Geography
- Location: Near Judicial Complex Pishukan Ave Road Gwadar, Makran, Balochistan, Pakistan

Organisation
- Type: Public
- Network: Indus Hospital and Health Network

Services
- Beds: 300

History
- Constructed: December 2022
- Opened: November 2020^{[citation needed]}

= Pak–China Friendship Hospital =

Hospital in Gwadar, Pakistan

The GDA Pak-China Friendship Hospital is a hospital in the port city of Gwadar, Pakistan. The hospital was built as a component of the China-Pakistan Economic Corridor (CPEC) initiative, with financial backing provided by the Chinese government.

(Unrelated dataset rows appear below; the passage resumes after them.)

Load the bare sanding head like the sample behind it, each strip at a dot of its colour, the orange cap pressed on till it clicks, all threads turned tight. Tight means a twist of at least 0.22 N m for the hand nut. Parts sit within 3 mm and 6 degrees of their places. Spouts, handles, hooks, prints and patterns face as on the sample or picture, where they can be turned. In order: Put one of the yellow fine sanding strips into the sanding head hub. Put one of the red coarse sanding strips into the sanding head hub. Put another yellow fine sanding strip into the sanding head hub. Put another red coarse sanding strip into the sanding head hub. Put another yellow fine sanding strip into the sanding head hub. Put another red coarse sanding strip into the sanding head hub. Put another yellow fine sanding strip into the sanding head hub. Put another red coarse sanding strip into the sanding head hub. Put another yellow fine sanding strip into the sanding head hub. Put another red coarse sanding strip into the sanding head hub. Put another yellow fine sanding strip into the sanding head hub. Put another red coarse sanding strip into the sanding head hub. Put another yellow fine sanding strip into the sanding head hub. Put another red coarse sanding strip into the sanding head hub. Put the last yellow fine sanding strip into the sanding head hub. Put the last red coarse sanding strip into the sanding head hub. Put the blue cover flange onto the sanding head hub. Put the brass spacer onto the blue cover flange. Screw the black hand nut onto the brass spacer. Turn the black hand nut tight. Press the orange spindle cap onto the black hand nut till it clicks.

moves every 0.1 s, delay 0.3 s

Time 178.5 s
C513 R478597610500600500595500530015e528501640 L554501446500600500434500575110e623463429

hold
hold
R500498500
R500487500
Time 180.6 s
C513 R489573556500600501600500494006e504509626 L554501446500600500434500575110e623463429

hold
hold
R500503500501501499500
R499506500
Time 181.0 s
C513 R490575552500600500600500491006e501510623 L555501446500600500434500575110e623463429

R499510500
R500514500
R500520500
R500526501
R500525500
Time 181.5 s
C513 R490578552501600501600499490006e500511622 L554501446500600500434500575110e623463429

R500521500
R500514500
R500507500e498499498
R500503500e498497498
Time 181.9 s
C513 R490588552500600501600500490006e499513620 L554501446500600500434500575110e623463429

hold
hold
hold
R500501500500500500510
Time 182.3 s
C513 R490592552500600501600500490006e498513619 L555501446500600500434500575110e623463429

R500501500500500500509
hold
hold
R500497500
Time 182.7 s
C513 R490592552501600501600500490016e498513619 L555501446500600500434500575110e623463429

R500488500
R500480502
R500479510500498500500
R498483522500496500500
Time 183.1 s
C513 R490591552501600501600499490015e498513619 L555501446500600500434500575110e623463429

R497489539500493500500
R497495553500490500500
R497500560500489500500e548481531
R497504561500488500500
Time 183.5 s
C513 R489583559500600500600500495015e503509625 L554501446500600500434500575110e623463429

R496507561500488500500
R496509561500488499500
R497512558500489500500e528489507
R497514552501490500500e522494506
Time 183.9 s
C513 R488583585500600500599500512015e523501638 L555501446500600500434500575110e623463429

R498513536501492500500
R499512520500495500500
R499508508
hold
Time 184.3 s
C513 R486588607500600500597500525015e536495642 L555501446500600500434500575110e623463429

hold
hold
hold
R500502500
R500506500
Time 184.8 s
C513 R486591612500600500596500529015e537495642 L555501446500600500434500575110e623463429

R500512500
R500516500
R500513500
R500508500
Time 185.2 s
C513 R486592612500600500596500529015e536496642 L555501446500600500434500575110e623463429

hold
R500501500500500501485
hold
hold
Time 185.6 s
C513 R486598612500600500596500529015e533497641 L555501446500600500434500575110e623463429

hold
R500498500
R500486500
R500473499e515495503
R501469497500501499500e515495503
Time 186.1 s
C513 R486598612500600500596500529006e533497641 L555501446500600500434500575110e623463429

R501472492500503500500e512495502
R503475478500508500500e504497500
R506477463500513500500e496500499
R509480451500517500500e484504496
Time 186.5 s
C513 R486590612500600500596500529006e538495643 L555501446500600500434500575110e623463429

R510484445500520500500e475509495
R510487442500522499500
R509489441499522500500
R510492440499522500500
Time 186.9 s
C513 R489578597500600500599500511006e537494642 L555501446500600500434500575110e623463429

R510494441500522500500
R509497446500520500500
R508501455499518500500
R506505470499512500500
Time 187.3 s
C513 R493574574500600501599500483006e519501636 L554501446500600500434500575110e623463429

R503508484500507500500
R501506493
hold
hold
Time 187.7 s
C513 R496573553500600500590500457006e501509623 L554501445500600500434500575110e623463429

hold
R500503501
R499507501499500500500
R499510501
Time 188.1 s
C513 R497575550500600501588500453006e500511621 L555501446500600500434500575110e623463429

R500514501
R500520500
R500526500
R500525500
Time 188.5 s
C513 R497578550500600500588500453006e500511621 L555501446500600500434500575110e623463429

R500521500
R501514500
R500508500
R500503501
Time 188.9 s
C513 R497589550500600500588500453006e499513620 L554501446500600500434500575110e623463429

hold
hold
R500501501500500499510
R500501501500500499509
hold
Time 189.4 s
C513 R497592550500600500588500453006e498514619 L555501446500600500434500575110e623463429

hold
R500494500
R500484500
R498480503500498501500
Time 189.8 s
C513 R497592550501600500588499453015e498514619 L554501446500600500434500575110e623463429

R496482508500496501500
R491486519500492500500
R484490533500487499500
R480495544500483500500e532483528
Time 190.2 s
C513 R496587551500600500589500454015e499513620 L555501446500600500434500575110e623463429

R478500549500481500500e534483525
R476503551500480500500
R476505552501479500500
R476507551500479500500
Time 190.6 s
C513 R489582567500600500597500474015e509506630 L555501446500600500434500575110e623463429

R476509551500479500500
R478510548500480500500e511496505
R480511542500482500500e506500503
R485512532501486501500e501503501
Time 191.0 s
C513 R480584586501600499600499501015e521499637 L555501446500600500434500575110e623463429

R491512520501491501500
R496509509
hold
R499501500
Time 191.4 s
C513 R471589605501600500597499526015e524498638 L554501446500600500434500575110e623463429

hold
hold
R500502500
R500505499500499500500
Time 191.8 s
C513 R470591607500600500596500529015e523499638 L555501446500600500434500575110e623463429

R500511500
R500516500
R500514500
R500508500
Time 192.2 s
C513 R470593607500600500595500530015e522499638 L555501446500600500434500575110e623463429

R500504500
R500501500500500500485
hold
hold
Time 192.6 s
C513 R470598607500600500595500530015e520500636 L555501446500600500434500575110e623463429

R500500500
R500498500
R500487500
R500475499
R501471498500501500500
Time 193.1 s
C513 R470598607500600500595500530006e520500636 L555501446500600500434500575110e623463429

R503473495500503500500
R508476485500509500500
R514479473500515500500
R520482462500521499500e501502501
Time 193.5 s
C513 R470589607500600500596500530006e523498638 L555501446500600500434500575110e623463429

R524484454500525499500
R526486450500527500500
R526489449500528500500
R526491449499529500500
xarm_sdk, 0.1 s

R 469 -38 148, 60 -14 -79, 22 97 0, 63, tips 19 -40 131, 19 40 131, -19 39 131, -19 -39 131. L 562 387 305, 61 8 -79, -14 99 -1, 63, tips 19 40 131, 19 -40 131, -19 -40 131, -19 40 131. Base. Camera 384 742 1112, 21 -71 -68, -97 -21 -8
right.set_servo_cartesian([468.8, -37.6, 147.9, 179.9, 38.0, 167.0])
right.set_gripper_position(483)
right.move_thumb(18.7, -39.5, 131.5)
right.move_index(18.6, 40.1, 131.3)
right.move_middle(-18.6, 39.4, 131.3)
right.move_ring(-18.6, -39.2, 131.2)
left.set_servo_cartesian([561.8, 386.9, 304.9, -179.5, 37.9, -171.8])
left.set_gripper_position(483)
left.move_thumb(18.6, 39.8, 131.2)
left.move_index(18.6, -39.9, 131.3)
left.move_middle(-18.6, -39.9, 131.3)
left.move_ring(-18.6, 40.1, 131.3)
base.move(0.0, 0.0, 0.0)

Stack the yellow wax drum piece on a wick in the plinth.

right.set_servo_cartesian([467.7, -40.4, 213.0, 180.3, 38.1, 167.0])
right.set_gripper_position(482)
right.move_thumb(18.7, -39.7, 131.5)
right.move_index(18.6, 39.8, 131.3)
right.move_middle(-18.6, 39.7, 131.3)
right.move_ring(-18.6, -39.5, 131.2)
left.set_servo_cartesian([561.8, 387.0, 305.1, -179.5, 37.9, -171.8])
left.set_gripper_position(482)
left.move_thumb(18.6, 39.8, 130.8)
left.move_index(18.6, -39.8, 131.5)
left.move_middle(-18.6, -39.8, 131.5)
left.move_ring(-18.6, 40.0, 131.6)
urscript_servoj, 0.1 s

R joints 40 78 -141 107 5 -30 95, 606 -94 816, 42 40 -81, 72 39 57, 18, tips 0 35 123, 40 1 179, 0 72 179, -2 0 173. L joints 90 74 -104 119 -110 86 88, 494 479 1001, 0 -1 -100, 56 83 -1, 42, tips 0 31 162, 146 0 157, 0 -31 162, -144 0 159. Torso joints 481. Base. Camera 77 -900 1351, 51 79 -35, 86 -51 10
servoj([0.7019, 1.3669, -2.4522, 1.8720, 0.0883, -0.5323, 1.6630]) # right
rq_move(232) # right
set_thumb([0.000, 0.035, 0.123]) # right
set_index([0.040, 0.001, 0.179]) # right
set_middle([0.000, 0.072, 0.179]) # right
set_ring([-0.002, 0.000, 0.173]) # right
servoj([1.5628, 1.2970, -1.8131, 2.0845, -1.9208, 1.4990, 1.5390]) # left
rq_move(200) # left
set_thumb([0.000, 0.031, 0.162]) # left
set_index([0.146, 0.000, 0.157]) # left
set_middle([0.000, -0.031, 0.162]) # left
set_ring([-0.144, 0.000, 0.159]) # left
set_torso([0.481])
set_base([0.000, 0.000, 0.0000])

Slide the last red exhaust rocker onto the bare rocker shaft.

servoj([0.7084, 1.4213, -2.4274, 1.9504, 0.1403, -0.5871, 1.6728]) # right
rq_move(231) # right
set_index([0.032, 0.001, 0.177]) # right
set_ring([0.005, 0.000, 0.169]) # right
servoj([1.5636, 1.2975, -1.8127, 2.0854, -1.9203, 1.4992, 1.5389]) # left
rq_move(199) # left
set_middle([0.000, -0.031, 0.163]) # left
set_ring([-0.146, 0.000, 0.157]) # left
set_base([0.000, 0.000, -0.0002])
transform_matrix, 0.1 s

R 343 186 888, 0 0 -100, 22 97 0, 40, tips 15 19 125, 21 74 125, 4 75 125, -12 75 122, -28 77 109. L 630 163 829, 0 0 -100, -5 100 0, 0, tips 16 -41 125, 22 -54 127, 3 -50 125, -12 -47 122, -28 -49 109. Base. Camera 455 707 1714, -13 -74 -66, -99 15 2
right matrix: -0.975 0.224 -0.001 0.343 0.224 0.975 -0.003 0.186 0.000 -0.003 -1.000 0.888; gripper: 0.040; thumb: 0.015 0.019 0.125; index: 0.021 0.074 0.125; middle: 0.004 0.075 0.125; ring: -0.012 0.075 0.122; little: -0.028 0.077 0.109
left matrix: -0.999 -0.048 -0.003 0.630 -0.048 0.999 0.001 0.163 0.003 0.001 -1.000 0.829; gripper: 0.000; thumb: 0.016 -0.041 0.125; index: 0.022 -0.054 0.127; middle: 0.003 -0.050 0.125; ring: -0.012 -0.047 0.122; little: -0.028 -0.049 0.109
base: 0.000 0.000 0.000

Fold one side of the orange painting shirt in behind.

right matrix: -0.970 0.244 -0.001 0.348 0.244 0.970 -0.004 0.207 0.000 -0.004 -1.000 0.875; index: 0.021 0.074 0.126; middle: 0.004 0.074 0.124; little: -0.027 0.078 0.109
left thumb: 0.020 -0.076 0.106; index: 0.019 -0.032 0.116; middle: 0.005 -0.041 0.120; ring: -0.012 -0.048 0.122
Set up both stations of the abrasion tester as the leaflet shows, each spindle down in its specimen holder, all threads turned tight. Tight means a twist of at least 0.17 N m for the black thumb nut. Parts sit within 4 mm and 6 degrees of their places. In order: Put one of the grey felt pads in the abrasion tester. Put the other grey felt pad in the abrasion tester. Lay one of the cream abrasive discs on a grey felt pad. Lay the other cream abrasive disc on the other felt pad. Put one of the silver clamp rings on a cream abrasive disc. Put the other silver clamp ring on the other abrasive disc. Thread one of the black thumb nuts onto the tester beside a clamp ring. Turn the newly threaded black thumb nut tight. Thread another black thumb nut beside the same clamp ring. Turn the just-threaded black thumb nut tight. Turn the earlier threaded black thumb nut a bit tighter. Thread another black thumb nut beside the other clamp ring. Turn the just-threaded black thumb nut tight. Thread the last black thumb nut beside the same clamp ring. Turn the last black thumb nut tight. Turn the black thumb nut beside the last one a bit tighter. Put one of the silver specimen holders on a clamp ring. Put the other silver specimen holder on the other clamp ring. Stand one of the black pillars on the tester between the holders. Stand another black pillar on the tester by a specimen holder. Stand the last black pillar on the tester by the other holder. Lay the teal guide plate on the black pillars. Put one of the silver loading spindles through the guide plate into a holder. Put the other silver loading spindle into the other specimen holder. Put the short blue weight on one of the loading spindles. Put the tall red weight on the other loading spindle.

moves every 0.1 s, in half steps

The hospital is run on a Public Private Partnership model at the moment and its administration and operations are managed by the Indus Hospital and Health Network. Head of Campus is Dr. Affan Faiq Zada who is a Senior Healthcare Executive.

==GDA Hospital Gwadar==

The GDA Hospital Gwadar is a hospital in the port city of Gwadar, Pakistan. The hospital was built by Gwadar Port Authority and Government of Balochistan as a component of the Gwadar Port, managed by Indus Hospital and Health Network.

==Infrastructure==
The hospital occupies 68 acres of land. The project is part of the proposed Phase-II development, which includes a 50-bed hospital to be constructed under the Gwadar Development Authority (GDA) Business Plan. As of 2022, one out of the six medical blocks, each designed to accommodate 50 beds, has been completed. Additionally, approximately 20% of the residential blocks are also finalized as part of the ongoing progress.

==Facilities==
As per the project proposal, the upcoming phases will involve the construction of the remaining medical blocks, nursing and paramedical institutes, a medical college, a central laboratory, and various other allied facilities. These phases will also encompass the installation and supply of necessary medical equipment and machinery to enhance the hospital's capabilities and services. Currently there are 9 Clinical Specialties in the hospital which include Family Medicine, Internal and Emergency Medicine, Paediatric Medicine, General Surgery, Dentistry, Orthopaedics, Urology, Obstetrics and Gynaecology and Radiology. More services will be added soon.